Stacked binding of a PET ligand to Alzheimer's tau paired helical filaments

Abstract

Accumulation of filamentous aggregates of tau protein in the brain is a pathological hallmark of Alzheimer's disease (AD) and many other neurodegenerative tauopathies. The filaments adopt disease-specific cross-β amyloid conformations that self-propagate and are implicated in neuronal loss. Development of molecular diagnostics and therapeutics is of critical importance. However, mechanisms of small molecule binding to the amyloid core is poorly understood. We used cryo-electron microscopy to determine a 2.7 Å structure of AD patient-derived tau paired-helical filaments bound to the PET ligand GTP-1. The compound is bound stoichiometrically at a single site along an exposed cleft of each protofilament in a stacked arrangement matching the fibril symmetry. Multiscale modeling reveals pi-pi aromatic interactions that pair favorably with the small molecule-protein contacts, supporting high specificity and affinity for the AD tau conformation. This binding mode offers critical insight into designing compounds to target different amyloid folds found across neurodegenerative diseases.

Fig. 1. Cryo-EM map of AD tau PHF with density for bound GTP-1.

a Chemical structure of GTP-1. b X-Y-slice view of the cryo-EM map of AD PHFs incubated with GTP-1. Extra density corresponding to GTP-1 is indicated by white triangles. c Cryo-EM map of tau PHF:GTP-1. The density corresponding to GTP-1 is colored in green. d Difference map (salmon density) between (C) and a previously determined apo-AD PHF map (EMDB: 0259), low-pass filtered to 3.5 Å. The density for the apo PHF protofilament (grey) is shown as a reference. e Side view of tau PHF:GTP-1 structure showing the ligand density (green) in a stacked arrangement with one molecule spanning across multiple rungs of the tau protofilament.

Fig. 2. Atomic model of tau PHF and bound GTP-1.

a Refined tau PHF atomic model fit into the PHF:GTP-1 density. b Map and model of the GTP-1 binding site with GTP-1 modeled into the density using a combination of molecule mechanics and density functional theory (DFT) approaches. c Side view of tau PHF:GTP-1 model, showing individual GTP-1 molecules fit at an angle relative to the backbone and making contact across 3 rungs of tau. d GTP-1 electrostatic (Coulomb) potential surface representation showing complementarity to the GTP-1 binding pocket. e Close contacts (<3.5 Å) of GTP-1 with sites in the binding pocket.

Fig. 3. Favorable ligand-ligand interactions support stacked arrangement.

a Comparison of the structure of GTP-1 monomer from an unconstrained DFT optimization (yellow) with the final modeled structure optimized in the context of amyloid-imposed constraints (coral). b Energy decomposition of the GTP-1 stacking interaction in a dimer using an HFLD calculation. c Illustration of the stacked GTP-1 interactions demonstrating the slipped nature of the stack, the retention of the amyloid displacement vector, and the distance of the pi-pi interactions. d Abstracted depiction of how the crossing angle between the plane of the amyloid backbone and the plane of the heterocycle is determined by the amyloid displacement vector and the optimal dimer interaction distance. e The RMSD of the GTP-1 heavy atoms throughout the 100 ns MD simulation, showing the stability of the GTP-1 binding pose. f Representative final frames of a 100-ns MD simulation of tau PHF:GTP-1 (left) and unliganded tau PHF (right) demonstrate both the stability of the GTP-1 binding pose and the complete occlusion of water from the GTP-1 binding site throughout the trajectory.

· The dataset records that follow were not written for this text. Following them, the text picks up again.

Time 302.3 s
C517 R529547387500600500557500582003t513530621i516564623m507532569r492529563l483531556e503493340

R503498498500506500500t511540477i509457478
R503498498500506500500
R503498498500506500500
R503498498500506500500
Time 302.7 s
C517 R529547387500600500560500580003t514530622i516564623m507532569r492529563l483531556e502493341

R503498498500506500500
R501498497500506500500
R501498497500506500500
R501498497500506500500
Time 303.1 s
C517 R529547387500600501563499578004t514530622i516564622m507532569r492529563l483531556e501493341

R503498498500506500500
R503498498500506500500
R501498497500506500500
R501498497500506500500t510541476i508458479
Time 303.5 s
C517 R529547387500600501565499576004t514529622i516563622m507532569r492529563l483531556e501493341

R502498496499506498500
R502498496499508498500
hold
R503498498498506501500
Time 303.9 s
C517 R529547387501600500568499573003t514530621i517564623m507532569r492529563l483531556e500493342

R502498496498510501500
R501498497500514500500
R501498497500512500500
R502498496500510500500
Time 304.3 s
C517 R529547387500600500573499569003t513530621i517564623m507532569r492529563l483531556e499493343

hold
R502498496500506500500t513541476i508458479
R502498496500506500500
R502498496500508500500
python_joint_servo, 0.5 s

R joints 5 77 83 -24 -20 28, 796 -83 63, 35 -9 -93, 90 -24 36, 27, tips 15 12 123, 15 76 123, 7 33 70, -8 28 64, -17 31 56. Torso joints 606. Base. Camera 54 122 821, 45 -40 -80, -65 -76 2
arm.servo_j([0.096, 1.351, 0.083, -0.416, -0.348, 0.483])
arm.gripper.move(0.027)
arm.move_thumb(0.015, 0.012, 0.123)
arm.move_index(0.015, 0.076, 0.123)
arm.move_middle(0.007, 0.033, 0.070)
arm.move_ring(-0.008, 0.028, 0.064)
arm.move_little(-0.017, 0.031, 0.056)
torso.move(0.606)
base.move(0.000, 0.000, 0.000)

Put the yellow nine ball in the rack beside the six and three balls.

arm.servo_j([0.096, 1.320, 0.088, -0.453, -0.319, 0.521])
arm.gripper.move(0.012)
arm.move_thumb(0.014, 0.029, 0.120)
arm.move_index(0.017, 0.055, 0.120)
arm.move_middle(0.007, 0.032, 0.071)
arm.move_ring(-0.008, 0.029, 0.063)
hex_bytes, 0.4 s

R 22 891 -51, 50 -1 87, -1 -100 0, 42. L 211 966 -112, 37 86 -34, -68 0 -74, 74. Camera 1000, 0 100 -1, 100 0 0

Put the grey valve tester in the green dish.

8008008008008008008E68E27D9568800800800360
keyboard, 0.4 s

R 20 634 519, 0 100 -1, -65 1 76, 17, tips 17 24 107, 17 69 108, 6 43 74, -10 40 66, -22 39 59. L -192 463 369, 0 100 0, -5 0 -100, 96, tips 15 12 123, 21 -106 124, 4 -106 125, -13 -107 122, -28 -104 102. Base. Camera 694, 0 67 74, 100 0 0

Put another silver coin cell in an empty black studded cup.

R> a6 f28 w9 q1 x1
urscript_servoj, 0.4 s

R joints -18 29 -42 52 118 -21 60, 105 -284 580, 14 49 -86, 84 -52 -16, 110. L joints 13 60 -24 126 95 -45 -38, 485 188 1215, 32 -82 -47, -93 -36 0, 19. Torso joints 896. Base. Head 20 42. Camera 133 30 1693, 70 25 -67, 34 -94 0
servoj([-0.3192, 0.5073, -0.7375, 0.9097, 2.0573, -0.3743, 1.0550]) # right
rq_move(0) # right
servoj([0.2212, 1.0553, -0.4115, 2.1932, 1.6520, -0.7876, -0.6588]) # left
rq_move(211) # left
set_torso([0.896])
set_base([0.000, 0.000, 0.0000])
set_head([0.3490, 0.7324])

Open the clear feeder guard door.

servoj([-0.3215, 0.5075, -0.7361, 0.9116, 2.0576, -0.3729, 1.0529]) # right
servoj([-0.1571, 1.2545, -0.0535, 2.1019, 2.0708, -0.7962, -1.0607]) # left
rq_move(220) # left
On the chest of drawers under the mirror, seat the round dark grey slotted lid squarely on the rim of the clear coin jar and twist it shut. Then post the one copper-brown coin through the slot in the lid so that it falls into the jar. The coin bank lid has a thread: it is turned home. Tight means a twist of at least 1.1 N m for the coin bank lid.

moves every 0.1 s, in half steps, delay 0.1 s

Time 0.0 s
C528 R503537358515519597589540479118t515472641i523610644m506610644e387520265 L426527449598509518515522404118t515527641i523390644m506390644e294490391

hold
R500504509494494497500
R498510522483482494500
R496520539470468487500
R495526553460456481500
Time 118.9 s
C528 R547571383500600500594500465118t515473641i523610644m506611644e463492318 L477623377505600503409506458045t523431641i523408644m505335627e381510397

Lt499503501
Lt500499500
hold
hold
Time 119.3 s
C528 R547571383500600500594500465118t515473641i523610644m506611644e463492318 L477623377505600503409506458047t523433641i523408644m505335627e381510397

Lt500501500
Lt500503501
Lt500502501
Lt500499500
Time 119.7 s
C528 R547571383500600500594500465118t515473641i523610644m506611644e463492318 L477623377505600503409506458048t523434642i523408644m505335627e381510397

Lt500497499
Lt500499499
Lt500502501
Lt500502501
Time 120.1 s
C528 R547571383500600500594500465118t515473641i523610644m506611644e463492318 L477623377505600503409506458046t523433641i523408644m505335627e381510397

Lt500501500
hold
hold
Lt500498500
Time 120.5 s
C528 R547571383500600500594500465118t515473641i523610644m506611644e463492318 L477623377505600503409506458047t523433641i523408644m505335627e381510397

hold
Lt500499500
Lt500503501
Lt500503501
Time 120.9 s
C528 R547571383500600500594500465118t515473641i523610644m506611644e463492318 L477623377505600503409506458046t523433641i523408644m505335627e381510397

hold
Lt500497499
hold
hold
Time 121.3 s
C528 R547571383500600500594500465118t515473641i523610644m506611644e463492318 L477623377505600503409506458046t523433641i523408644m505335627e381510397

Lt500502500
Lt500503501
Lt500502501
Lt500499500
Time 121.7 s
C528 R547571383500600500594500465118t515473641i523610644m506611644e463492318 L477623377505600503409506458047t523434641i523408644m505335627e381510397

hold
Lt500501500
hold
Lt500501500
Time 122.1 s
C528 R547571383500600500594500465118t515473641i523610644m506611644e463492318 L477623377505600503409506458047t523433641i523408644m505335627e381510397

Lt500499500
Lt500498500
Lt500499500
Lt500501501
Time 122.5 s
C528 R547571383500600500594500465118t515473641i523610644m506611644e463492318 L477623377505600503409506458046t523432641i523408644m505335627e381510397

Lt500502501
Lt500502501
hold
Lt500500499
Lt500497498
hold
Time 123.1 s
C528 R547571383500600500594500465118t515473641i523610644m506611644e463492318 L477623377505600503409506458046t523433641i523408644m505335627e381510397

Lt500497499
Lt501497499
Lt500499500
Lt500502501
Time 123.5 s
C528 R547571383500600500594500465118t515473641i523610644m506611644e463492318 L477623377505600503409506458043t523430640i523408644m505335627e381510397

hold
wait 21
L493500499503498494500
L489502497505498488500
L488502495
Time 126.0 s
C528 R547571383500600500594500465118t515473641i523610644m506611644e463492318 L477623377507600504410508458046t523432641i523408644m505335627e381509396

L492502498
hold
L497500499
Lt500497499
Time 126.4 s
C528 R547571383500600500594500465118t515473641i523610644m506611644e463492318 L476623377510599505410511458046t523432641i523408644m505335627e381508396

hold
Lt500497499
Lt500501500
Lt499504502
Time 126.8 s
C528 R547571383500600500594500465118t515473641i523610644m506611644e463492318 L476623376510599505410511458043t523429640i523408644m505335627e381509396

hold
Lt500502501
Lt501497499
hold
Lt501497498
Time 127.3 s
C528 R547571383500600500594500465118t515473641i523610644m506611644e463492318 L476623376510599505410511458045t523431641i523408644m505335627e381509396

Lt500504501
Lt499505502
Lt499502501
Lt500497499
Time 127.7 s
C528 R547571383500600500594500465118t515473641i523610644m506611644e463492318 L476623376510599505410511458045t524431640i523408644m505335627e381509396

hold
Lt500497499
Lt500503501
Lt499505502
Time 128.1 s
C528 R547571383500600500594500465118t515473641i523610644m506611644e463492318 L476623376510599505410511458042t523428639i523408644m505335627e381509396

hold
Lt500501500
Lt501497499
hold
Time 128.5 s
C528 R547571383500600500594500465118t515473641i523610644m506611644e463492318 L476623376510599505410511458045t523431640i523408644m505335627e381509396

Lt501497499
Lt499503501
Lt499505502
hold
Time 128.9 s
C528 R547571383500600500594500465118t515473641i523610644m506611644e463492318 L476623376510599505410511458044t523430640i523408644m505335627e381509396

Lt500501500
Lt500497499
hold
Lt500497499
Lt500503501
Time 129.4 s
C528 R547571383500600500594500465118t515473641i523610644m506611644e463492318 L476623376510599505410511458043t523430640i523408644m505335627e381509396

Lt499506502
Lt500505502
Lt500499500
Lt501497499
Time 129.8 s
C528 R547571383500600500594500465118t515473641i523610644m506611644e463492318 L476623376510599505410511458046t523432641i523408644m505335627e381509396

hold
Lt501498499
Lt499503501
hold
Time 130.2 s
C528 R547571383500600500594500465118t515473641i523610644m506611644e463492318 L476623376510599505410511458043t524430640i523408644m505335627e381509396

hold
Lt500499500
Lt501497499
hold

Fig. 4. Comparison of the GTP-1 binding pocket residues in other tau filament structures.

a The ligand binding pocket of GTP-1 is highlighted in gold, and the specific residues forming the binding pocket (Gln351, Lys353, Asp358, and Ile360) are shown. This binding pocket is unique to AD filaments compared to existing filament structures, thus indicating GTP-1 binding may be specific to the AD conformation. b Residues 351–360 in AD (purple) and CTE (pink) filament structures, with the rotamer of Lys353 matching that in our AD + GTP-1 structure. The change in concavity of the pocket would move Ile360 away from GTP-1 and would prevent a productive apolar interaction with C7 on the GTP-1 heterocycle.